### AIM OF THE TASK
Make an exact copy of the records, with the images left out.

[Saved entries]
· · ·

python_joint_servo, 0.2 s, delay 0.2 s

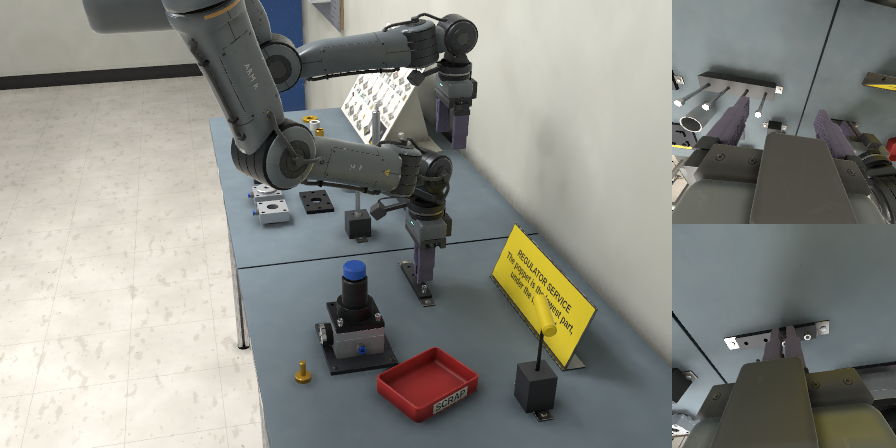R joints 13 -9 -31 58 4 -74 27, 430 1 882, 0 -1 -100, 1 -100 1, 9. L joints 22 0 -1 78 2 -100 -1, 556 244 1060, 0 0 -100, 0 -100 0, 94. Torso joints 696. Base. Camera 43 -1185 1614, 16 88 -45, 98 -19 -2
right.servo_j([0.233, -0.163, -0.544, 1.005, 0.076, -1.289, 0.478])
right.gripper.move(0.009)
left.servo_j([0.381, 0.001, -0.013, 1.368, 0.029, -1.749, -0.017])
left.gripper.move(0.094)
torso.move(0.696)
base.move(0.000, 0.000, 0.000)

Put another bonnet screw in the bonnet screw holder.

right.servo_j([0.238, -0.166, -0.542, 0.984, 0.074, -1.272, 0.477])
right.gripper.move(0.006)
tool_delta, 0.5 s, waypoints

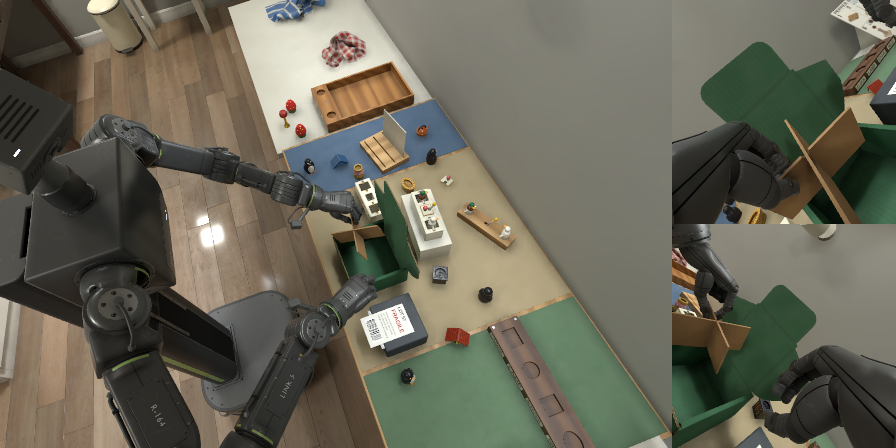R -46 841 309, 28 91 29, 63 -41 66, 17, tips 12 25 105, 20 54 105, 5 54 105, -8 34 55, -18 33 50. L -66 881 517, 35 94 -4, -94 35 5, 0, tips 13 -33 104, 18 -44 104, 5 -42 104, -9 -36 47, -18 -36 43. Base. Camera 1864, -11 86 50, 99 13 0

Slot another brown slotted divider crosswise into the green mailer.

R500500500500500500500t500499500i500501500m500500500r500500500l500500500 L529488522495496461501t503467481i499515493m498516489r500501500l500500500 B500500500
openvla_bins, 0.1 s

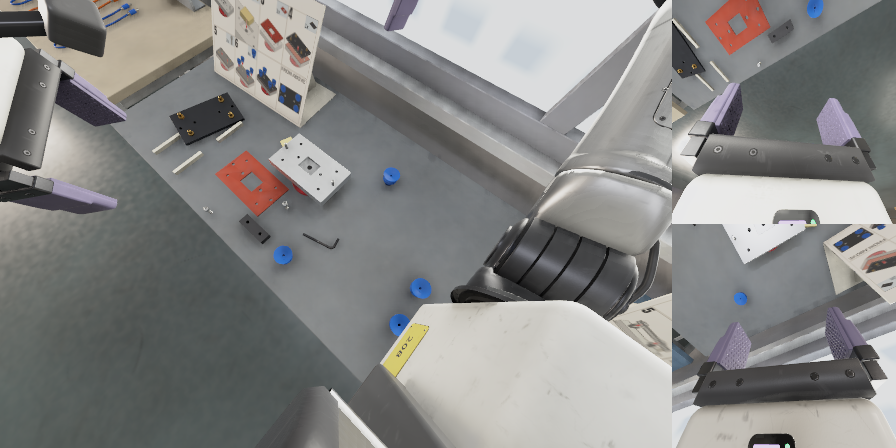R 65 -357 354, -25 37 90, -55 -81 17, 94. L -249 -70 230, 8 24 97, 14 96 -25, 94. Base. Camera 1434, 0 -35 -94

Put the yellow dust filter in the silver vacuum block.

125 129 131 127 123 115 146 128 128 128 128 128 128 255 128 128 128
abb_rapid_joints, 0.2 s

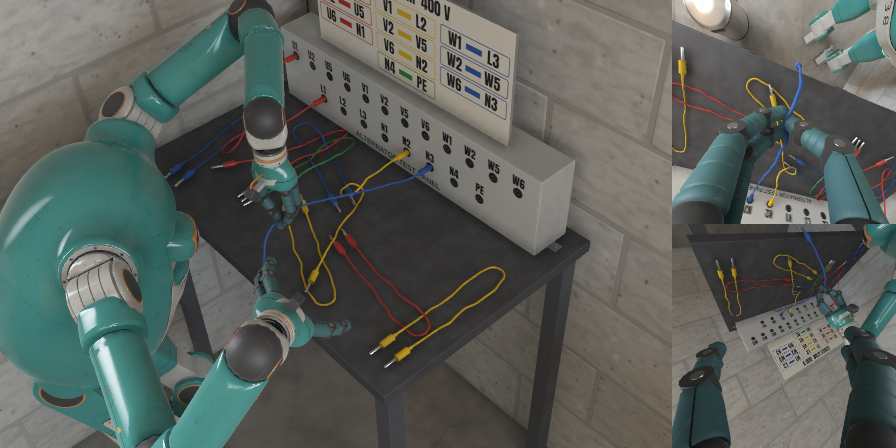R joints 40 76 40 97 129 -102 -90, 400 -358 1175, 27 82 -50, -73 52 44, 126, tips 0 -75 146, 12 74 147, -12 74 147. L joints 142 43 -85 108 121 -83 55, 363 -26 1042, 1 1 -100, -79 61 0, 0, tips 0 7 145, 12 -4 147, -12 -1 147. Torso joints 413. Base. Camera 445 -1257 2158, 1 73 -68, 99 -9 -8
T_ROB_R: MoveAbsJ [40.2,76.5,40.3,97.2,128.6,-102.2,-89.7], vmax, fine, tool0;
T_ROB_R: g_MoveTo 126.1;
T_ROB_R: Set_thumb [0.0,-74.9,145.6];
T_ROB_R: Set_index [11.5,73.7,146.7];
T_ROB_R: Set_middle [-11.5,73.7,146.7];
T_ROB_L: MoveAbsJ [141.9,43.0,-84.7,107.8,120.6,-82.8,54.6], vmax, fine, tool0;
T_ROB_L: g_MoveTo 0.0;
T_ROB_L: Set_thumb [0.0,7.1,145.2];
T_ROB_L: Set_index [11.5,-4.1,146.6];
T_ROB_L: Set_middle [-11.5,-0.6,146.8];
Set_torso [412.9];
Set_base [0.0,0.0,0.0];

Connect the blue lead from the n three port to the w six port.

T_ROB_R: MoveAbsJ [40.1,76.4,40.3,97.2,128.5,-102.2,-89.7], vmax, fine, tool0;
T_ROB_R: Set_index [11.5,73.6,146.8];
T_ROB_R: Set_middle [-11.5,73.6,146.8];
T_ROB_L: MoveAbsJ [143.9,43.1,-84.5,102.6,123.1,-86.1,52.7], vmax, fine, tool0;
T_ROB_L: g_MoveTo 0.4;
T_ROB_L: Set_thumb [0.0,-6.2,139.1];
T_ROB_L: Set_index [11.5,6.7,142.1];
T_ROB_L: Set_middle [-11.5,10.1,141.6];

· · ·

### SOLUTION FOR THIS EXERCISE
python_joint_servo, 0.2 s, delay 0.2 s

R joints 13 -9 -31 58 4 -74 27, 430 1 882, 0 -1 -100, 1 -100 1, 9. L joints 22 0 -1 78 2 -100 -1, 556 244 1060, 0 0 -100, 0 -100 0, 94. Torso joints 696. Base. Camera 43 -1185 1614, 16 88 -45, 98 -19 -2
right.servo_j([0.233, -0.163, -0.544, 1.005, 0.076, -1.289, 0.478])
right.gripper.move(0.009)
left.servo_j([0.381, 0.001, -0.013, 1.368, 0.029, -1.749, -0.017])
left.gripper.move(0.094)
torso.move(0.696)
base.move(0.000, 0.000, 0.000)

Put another bonnet screw in the bonnet screw holder.

right.servo_j([0.238, -0.166, -0.542, 0.984, 0.074, -1.272, 0.477])
right.gripper.move(0.006)
tool_delta, 0.5 s, waypoints

R -46 841 309, 28 91 29, 63 -41 66, 17, tips 12 25 105, 20 54 105, 5 54 105, -8 34 55, -18 33 50. L -66 881 517, 35 94 -4, -94 35 5, 0, tips 13 -33 104, 18 -44 104, 5 -42 104, -9 -36 47, -18 -36 43. Base. Camera 1864, -11 86 50, 99 13 0

Slot another brown slotted divider crosswise into the green mailer.

R500500500500500500500t500499500i500501500m500500500r500500500l500500500 L529488522495496461501t503467481i499515493m498516489r500501500l500500500 B500500500
openvla_bins, 0.1 s

R 65 -357 354, -25 37 90, -55 -81 17, 94. L -249 -70 230, 8 24 97, 14 96 -25, 94. Base. Camera 1434, 0 -35 -94

Put the yellow dust filter in the silver vacuum block.

125 129 131 127 123 115 146 128 128 128 128 128 128 255 128 128 128
abb_rapid_joints, 0.2 s

R joints 40 76 40 97 129 -102 -90, 400 -358 1175, 27 82 -50, -73 52 44, 126, tips 0 -75 146, 12 74 147, -12 74 147. L joints 142 43 -85 108 121 -83 55, 363 -26 1042, 1 1 -100, -79 61 0, 0, tips 0 7 145, 12 -4 147, -12 -1 147. Torso joints 413. Base. Camera 445 -1257 2158, 1 73 -68, 99 -9 -8
T_ROB_R: MoveAbsJ [40.2,76.5,40.3,97.2,128.6,-102.2,-89.7], vmax, fine, tool0;
T_ROB_R: g_MoveTo 126.1;
T_ROB_R: Set_thumb [0.0,-74.9,145.6];
T_ROB_R: Set_index [11.5,73.7,146.7];
T_ROB_R: Set_middle [-11.5,73.7,146.7];
T_ROB_L: MoveAbsJ [141.9,43.0,-84.7,107.8,120.6,-82.8,54.6], vmax, fine, tool0;
T_ROB_L: g_MoveTo 0.0;
T_ROB_L: Set_thumb [0.0,7.1,145.2];
T_ROB_L: Set_index [11.5,-4.1,146.6];
T_ROB_L: Set_middle [-11.5,-0.6,146.8];
Set_torso [412.9];
Set_base [0.0,0.0,0.0];

Connect the blue lead from the n three port to the w six port.

T_ROB_R: MoveAbsJ [40.1,76.4,40.3,97.2,128.5,-102.2,-89.7], vmax, fine, tool0;
T_ROB_R: Set_index [11.5,73.6,146.8];
T_ROB_R: Set_middle [-11.5,73.6,146.8];
T_ROB_L: MoveAbsJ [143.9,43.1,-84.5,102.6,123.1,-86.1,52.7], vmax, fine, tool0;
T_ROB_L: g_MoveTo 0.4;
T_ROB_L: Set_thumb [0.0,-6.2,139.1];
T_ROB_L: Set_index [11.5,6.7,142.1];
T_ROB_L: Set_middle [-11.5,10.1,141.6];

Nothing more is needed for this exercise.